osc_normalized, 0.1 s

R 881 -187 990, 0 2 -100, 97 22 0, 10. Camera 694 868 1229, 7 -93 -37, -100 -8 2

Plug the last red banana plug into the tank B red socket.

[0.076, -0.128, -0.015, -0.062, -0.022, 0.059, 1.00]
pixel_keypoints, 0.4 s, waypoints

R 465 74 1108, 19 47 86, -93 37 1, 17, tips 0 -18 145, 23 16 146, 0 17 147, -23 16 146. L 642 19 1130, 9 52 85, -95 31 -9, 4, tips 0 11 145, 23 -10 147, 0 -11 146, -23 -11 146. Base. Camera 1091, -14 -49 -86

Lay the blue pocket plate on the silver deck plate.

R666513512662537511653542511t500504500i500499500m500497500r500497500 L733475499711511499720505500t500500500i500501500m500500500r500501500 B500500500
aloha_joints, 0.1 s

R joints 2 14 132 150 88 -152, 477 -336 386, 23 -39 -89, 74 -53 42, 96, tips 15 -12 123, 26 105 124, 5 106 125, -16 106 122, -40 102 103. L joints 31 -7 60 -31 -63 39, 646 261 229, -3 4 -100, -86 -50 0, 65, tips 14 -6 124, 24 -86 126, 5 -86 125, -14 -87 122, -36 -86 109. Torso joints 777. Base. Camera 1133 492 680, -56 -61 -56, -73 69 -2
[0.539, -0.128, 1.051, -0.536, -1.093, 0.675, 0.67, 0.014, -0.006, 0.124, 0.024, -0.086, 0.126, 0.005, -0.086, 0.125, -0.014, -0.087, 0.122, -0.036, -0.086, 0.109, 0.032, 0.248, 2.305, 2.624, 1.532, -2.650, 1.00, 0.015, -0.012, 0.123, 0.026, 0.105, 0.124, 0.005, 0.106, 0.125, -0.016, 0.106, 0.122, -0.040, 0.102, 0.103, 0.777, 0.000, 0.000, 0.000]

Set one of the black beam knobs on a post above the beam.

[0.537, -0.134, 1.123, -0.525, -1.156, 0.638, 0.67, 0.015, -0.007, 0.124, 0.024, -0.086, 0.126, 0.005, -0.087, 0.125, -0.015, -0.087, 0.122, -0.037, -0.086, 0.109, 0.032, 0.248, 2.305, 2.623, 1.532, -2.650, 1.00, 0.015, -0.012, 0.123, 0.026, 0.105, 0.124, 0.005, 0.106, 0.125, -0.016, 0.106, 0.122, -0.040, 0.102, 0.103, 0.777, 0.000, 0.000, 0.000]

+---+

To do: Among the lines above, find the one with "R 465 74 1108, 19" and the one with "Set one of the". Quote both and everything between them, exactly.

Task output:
R 465 74 1108, 19 47 86, -93 37 1, 17, tips 0 -18 145, 23 16 146, 0 17 147, -23 16 146. L 642 19 1130, 9 52 85, -95 31 -9, 4, tips 0 11 145, 23 -10 147, 0 -11 146, -23 -11 146. Base. Camera 1091, -14 -49 -86

Lay the blue pocket plate on the silver deck plate.

R666513512662537511653542511t500504500i500499500m500497500r500497500 L733475499711511499720505500t500500500i500501500m500500500r500501500 B500500500
aloha_joints, 0.1 s

R joints 2 14 132 150 88 -152, 477 -336 386, 23 -39 -89, 74 -53 42, 96, tips 15 -12 123, 26 105 124, 5 106 125, -16 106 122, -40 102 103. L joints 31 -7 60 -31 -63 39, 646 261 229, -3 4 -100, -86 -50 0, 65, tips 14 -6 124, 24 -86 126, 5 -86 125, -14 -87 122, -36 -86 109. Torso joints 777. Base. Camera 1133 492 680, -56 -61 -56, -73 69 -2
[0.539, -0.128, 1.051, -0.536, -1.093, 0.675, 0.67, 0.014, -0.006, 0.124, 0.024, -0.086, 0.126, 0.005, -0.086, 0.125, -0.014, -0.087, 0.122, -0.036, -0.086, 0.109, 0.032, 0.248, 2.305, 2.624, 1.532, -2.650, 1.00, 0.015, -0.012, 0.123, 0.026, 0.105, 0.124, 0.005, 0.106, 0.125, -0.016, 0.106, 0.122, -0.040, 0.102, 0.103, 0.777, 0.000, 0.000, 0.000]

Set one of the black beam knobs on a post above the beam.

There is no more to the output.